The Satin Study benefited from Active Vetcare being able to offer conscious x-rays- my outstanding memory of this is the adaptation that James and Jenny made to the “towel wrapping” in order to keep the Caprice, now a star on Planet Guinea, still. For more on mine and Chrissie, of Gorgeous Guineas, work with our vets over the year see: Working with your vet.
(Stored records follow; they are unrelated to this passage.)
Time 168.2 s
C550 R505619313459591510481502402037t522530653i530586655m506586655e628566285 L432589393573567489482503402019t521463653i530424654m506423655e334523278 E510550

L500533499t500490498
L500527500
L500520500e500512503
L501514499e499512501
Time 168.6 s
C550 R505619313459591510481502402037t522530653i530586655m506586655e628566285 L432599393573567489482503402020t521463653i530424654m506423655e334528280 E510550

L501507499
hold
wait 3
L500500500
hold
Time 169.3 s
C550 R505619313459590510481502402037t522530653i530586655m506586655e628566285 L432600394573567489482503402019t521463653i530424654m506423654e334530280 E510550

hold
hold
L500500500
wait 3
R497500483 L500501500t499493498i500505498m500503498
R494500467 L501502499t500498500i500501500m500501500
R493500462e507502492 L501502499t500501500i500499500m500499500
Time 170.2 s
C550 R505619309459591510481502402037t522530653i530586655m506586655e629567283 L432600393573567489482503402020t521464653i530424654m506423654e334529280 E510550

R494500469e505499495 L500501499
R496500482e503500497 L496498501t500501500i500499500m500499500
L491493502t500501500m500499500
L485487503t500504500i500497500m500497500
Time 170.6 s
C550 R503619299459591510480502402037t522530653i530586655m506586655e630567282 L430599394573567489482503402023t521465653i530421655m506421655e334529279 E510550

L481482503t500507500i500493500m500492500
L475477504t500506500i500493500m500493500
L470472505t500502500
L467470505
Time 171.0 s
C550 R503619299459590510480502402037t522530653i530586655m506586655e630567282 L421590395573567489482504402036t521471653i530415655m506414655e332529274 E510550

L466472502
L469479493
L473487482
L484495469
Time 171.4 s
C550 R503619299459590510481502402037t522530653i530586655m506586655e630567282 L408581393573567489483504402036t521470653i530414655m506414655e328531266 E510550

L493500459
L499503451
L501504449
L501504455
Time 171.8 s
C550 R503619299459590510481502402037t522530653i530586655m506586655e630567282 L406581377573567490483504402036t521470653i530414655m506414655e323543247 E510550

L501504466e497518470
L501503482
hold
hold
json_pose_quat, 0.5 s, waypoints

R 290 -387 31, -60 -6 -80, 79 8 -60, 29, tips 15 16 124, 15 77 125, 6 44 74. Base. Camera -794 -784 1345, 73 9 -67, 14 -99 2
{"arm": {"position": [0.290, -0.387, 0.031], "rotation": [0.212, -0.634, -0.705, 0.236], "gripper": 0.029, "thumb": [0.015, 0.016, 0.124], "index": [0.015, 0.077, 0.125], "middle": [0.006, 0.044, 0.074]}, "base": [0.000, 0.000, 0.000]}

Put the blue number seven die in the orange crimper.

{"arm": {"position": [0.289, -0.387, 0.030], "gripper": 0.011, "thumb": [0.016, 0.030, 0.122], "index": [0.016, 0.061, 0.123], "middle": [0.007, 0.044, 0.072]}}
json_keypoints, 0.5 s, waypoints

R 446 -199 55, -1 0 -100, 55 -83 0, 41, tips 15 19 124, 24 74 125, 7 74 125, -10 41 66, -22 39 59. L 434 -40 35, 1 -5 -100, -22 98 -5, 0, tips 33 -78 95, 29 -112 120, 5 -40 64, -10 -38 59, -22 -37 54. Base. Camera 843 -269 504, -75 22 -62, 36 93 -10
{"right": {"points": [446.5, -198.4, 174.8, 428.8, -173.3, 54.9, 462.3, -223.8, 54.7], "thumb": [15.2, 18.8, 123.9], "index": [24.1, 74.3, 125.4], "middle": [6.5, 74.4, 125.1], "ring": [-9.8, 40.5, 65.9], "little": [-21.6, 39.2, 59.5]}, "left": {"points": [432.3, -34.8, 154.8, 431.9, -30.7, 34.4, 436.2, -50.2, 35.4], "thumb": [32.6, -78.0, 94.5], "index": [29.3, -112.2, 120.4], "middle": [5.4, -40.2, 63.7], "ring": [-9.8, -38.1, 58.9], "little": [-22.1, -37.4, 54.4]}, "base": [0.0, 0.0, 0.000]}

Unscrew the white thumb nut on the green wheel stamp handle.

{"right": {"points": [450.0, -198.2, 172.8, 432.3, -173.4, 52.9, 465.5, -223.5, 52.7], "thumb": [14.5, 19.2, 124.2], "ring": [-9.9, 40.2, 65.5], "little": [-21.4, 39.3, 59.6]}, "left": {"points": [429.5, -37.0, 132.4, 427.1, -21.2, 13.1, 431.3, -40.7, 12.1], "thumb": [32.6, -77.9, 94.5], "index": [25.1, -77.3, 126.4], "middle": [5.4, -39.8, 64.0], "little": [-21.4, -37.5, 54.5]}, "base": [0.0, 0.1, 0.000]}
  • And my favourite compliment? Has to be one I had recently: ” You don’t need to justify yourself Karen, Guinea Pig Welfare and everything on it speaks volumes about you and the experiences you have obviously had.” So the “About me” page probably won’t see the light of day!

Here’s to the next ten years in the guinea pig community and whatever that will bring/whatever will evolve. Thanks to everyone for their support, I’m not doing this to make Human friends it has evolved from my enthusiasm for guinea pigs and I have no problem in saying that I stand for good quality guinea pig care and am pro guinea pig.